Abstract

Designing a trusted access control mechanism of an operating system (OS) is a complex task if the goal is to achieve high level of security assurance and guarantees of unwanted information flows absence. Even more complex it becomes when the integration of several heterogeneous mechanisms, like role-based access control (RBAC), mandatory integrity control (MIC), and multi-level security (MLS) is considered. This paper presents results of development of a hierarchical integrated model of access control and information flows (HIMACF), which provides a holistic integration of RBAC, MIC, and MLS preserving key security properties of all those mechanisms.

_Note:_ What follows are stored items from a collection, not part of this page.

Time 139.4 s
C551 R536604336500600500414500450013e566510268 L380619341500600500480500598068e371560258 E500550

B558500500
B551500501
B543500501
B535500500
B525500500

Previous version of this model is called MROSL DP-model. Now the model is formalized using Event-B formal method and its correctness is formally verified. In the hierarchical representation of the model, each hierarchy level (module) corresponds to a separate security control mechanism, so the model can be verified with less effort reusing the results of verification of lower level modules. The model is implemented in a Linux-based operating system using the Linux Security Modules infrastructure.

中文翻译：

---

将RBAC，MIC和MLS集成到已验证的操作系统分层安全性模型中

摘要

如果目标是实现高级别的安全保证并保证不存在不必要的信息流，那么设计操作系统（OS）的受信任访问控制机制是一项复杂的任务。考虑到几种异构机制的集成，甚至更复杂，例如基于角色的访问控制（RBAC），强制性完整性控制（MIC）和多级安全性（MLS）。本文介绍了访问控制和信息流的分层集成模型（HIMACF）的开发结果，该模型提供了RBAC，MIC和MLS的完整集成，并保留了所有这些机制的关键安全性。该模型的先前版本称为MROSL DP模型。现在，使用Event-B形式化方法对模型进行形式化，并正式验证其正确性。在模型的分层表示中，每个分层级别（模块）都对应一个单独的安全控制机制，因此可以通过重用较低级别模块的验证结果来轻松验证模型。该模型使用Linux安全模块基础结构在基于Linux的操作系统中实现。